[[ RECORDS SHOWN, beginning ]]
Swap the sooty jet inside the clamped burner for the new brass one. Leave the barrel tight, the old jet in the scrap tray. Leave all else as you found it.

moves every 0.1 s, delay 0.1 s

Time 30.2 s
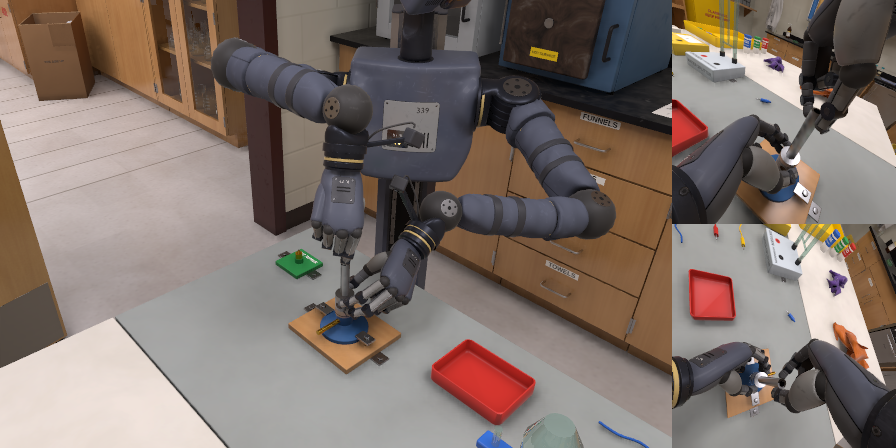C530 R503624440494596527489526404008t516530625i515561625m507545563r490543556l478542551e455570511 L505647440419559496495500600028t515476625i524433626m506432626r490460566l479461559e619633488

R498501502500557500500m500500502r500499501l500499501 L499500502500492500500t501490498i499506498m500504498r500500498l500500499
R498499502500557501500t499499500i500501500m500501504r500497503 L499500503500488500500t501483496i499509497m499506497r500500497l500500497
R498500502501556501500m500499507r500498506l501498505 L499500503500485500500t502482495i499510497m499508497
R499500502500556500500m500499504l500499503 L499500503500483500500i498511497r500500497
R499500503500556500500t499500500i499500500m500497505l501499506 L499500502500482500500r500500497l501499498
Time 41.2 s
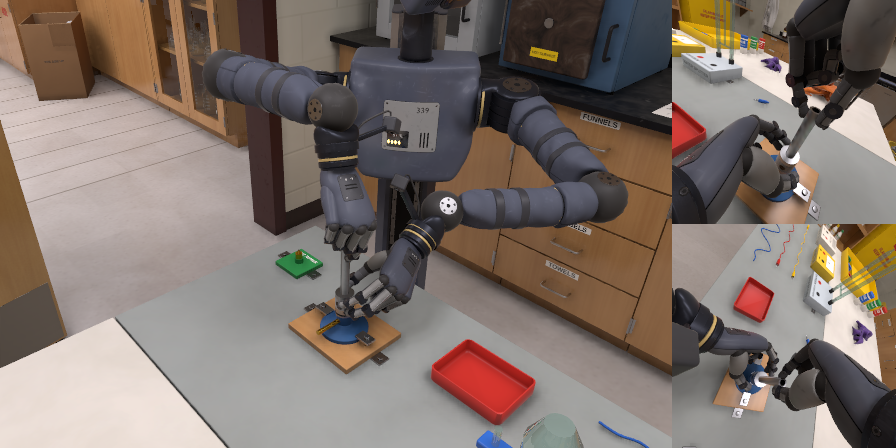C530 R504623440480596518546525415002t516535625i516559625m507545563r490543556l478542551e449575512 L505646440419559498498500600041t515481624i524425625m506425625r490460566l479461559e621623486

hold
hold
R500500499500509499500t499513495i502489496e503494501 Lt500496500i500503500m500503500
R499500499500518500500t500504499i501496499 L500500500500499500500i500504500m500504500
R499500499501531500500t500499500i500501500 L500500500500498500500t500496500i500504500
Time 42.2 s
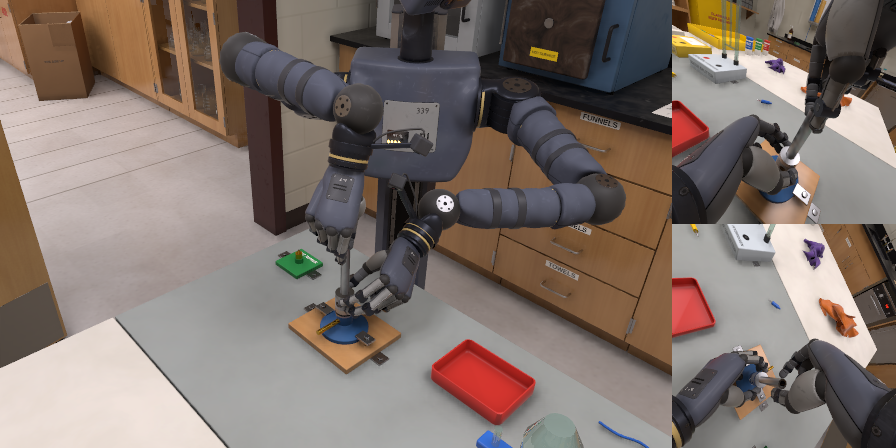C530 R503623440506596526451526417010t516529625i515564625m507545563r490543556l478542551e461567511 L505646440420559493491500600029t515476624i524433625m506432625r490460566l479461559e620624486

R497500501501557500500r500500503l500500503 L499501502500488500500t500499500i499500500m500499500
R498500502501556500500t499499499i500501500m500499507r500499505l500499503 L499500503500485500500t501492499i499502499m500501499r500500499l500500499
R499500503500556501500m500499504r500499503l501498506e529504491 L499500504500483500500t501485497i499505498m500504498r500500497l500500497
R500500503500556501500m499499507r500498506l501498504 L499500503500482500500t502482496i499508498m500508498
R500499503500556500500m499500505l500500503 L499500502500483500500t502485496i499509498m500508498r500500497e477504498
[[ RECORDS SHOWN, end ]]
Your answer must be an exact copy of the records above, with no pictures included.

Swap the sooty jet inside the clamped burner for the new brass one. Leave the barrel tight, the old jet in the scrap tray. Leave all else as you found it.

moves every 0.1 s, delay 0.1 s

Time 30.2 s
C530 R503624440494596527489526404008t516530625i515561625m507545563r490543556l478542551e455570511 L505647440419559496495500600028t515476625i524433626m506432626r490460566l479461559e619633488

R498501502500557500500m500500502r500499501l500499501 L499500502500492500500t501490498i499506498m500504498r500500498l500500499
R498499502500557501500t499499500i500501500m500501504r500497503 L499500503500488500500t501483496i499509497m499506497r500500497l500500497
R498500502501556501500m500499507r500498506l501498505 L499500503500485500500t502482495i499510497m499508497
R499500502500556500500m500499504l500499503 L499500503500483500500i498511497r500500497
R499500503500556500500t499500500i499500500m500497505l501499506 L499500502500482500500r500500497l501499498
Time 41.2 s
C530 R504623440480596518546525415002t516535625i516559625m507545563r490543556l478542551e449575512 L505646440419559498498500600041t515481624i524425625m506425625r490460566l479461559e621623486

hold
hold
R500500499500509499500t499513495i502489496e503494501 Lt500496500i500503500m500503500
R499500499500518500500t500504499i501496499 L500500500500499500500i500504500m500504500
R499500499501531500500t500499500i500501500 L500500500500498500500t500496500i500504500
Time 42.2 s
C530 R503623440506596526451526417010t516529625i515564625m507545563r490543556l478542551e461567511 L505646440420559493491500600029t515476624i524433625m506432625r490460566l479461559e620624486

R497500501501557500500r500500503l500500503 L499501502500488500500t500499500i499500500m500499500
R498500502501556500500t499499499i500501500m500499507r500499505l500499503 L499500503500485500500t501492499i499502499m500501499r500500499l500500499
R499500503500556501500m500499504r500499503l501498506e529504491 L499500504500483500500t501485497i499505498m500504498r500500497l500500497
R500500503500556501500m499499507r500498506l501498504 L499500503500482500500t502482496i499508498m500508498
R500499503500556500500m499500505l500500503 L499500502500483500500t502485496i499509498m500508498r500500497e477504498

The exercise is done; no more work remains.